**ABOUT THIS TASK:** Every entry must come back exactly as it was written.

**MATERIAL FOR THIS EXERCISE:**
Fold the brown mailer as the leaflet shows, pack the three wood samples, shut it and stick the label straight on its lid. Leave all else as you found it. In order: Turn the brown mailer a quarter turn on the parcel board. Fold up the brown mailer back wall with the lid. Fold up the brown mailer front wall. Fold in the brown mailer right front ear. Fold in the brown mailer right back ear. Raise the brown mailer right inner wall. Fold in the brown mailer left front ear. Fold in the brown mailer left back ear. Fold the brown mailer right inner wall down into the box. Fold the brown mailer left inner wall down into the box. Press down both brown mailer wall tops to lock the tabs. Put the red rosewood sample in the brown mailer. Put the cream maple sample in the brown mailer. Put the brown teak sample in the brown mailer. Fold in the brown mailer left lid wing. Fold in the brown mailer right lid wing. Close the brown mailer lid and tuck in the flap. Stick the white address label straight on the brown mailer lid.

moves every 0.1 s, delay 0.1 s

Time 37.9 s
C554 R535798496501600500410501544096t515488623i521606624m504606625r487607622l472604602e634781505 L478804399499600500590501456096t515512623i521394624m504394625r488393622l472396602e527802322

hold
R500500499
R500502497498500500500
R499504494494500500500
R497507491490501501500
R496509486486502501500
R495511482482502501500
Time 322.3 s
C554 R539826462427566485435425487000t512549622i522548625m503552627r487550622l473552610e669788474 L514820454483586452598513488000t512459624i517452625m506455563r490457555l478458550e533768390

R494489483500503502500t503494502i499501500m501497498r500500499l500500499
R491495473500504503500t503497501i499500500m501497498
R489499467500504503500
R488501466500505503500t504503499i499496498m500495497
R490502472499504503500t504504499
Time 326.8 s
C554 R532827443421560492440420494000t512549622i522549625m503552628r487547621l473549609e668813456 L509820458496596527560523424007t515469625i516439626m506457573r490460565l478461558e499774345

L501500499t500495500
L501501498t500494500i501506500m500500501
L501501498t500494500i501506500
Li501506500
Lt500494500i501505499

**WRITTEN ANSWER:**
Fold the brown mailer as the leaflet shows, pack the three wood samples, shut it and stick the label straight on its lid. Leave all else as you found it. In order: Turn the brown mailer a quarter turn on the parcel board. Fold up the brown mailer back wall with the lid. Fold up the brown mailer front wall. Fold in the brown mailer right front ear. Fold in the brown mailer right back ear. Raise the brown mailer right inner wall. Fold in the brown mailer left front ear. Fold in the brown mailer left back ear. Fold the brown mailer right inner wall down into the box. Fold the brown mailer left inner wall down into the box. Press down both brown mailer wall tops to lock the tabs. Put the red rosewood sample in the brown mailer. Put the cream maple sample in the brown mailer. Put the brown teak sample in the brown mailer. Fold in the brown mailer left lid wing. Fold in the brown mailer right lid wing. Close the brown mailer lid and tuck in the flap. Stick the white address label straight on the brown mailer lid.

moves every 0.1 s, delay 0.1 s

Time 37.9 s
C554 R535798496501600500410501544096t515488623i521606624m504606625r487607622l472604602e634781505 L478804399499600500590501456096t515512623i521394624m504394625r488393622l472396602e527802322

hold
R500500499
R500502497498500500500
R499504494494500500500
R497507491490501501500
R496509486486502501500
R495511482482502501500
Time 322.3 s
C554 R539826462427566485435425487000t512549622i522548625m503552627r487550622l473552610e669788474 L514820454483586452598513488000t512459624i517452625m506455563r490457555l478458550e533768390

R494489483500503502500t503494502i499501500m501497498r500500499l500500499
R491495473500504503500t503497501i499500500m501497498
R489499467500504503500
R488501466500505503500t504503499i499496498m500495497
R490502472499504503500t504504499
Time 326.8 s
C554 R532827443421560492440420494000t512549622i522549625m503552628r487547621l473549609e668813456 L509820458496596527560523424007t515469625i516439626m506457573r490460565l478461558e499774345

L501500499t500495500
L501501498t500494500i501506500m500500501
L501501498t500494500i501506500
Li501506500
Lt500494500i501505499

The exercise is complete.